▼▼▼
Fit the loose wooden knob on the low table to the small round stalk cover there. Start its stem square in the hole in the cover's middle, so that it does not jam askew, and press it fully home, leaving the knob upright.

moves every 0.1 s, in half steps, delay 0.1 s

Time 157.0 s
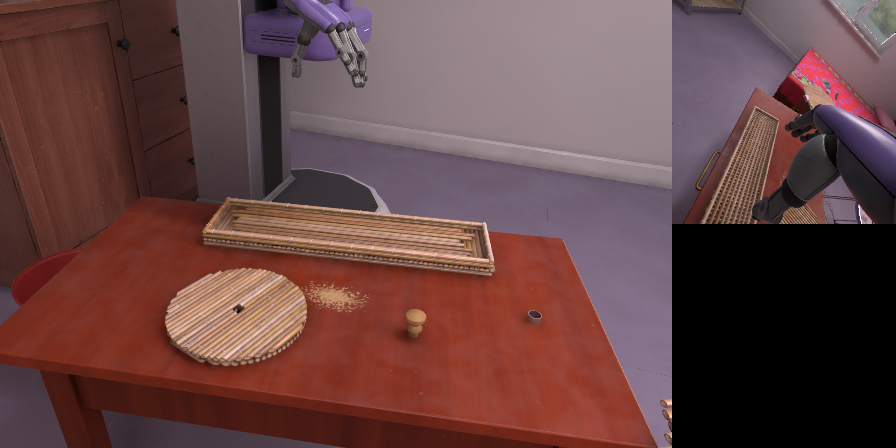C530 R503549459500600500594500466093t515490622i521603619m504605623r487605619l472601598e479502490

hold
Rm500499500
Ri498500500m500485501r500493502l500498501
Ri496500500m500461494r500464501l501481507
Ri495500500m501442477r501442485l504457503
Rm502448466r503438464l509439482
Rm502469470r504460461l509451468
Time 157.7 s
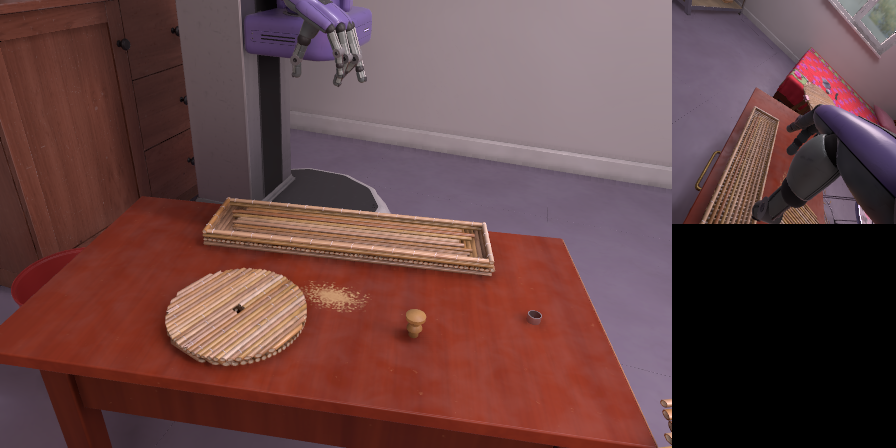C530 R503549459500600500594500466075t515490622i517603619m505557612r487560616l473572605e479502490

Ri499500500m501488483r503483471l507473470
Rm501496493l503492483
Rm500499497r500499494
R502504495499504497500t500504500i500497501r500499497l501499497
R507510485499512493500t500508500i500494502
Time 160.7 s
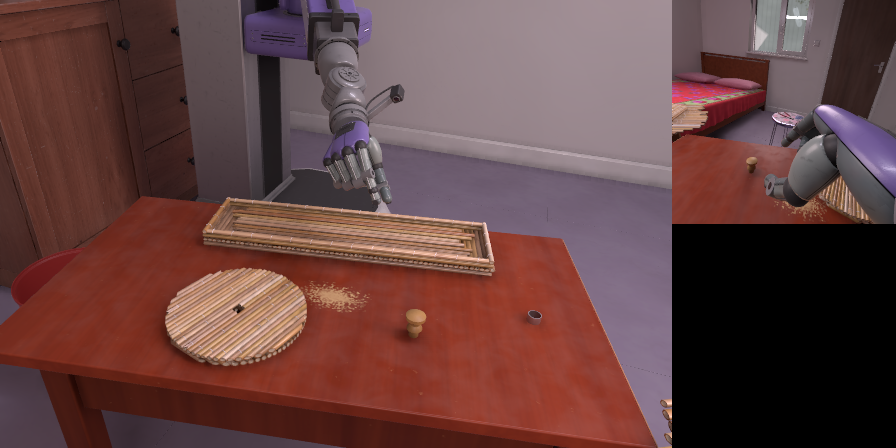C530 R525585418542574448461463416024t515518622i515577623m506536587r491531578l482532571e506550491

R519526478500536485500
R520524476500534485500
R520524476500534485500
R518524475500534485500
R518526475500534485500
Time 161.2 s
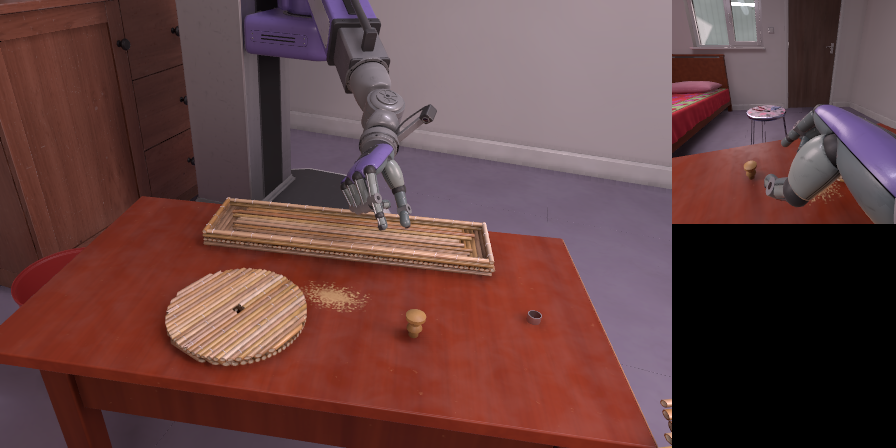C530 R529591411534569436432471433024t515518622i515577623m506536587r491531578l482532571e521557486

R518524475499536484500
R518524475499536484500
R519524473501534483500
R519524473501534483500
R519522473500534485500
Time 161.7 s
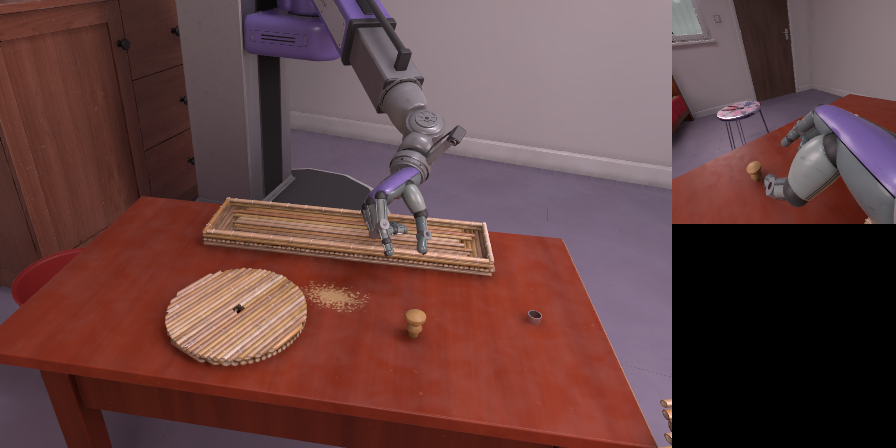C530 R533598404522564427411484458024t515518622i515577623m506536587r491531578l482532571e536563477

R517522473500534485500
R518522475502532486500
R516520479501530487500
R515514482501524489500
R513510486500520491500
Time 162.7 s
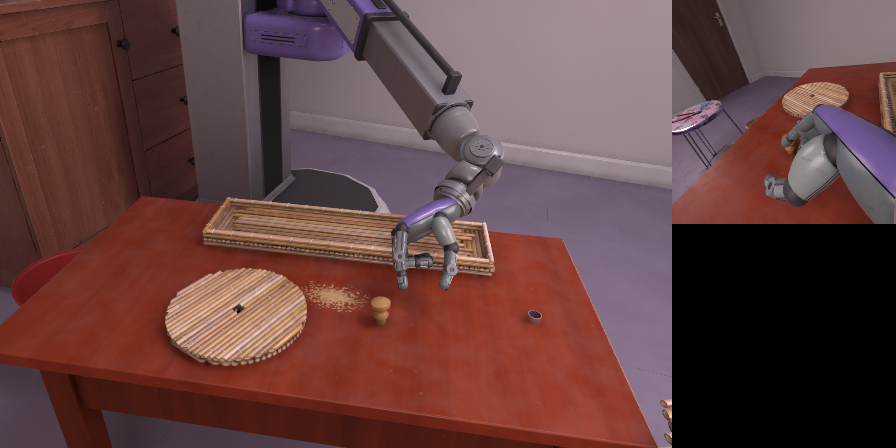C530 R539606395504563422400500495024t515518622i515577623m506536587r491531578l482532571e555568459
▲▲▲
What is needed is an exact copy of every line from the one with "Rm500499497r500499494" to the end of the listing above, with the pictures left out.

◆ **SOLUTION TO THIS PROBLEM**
Rm500499497r500499494
R502504495499504497500t500504500i500497501r500499497l501499497
R507510485499512493500t500508500i500494502
Time 160.7 s
C530 R525585418542574448461463416024t515518622i515577623m506536587r491531578l482532571e506550491

R519526478500536485500
R520524476500534485500
R520524476500534485500
R518524475500534485500
R518526475500534485500
Time 161.2 s
C530 R529591411534569436432471433024t515518622i515577623m506536587r491531578l482532571e521557486

R518524475499536484500
R518524475499536484500
R519524473501534483500
R519524473501534483500
R519522473500534485500
Time 161.7 s
C530 R533598404522564427411484458024t515518622i515577623m506536587r491531578l482532571e536563477

R517522473500534485500
R518522475502532486500
R516520479501530487500
R515514482501524489500
R513510486500520491500
Time 162.7 s
C530 R539606395504563422400500495024t515518622i515577623m506536587r491531578l482532571e555568459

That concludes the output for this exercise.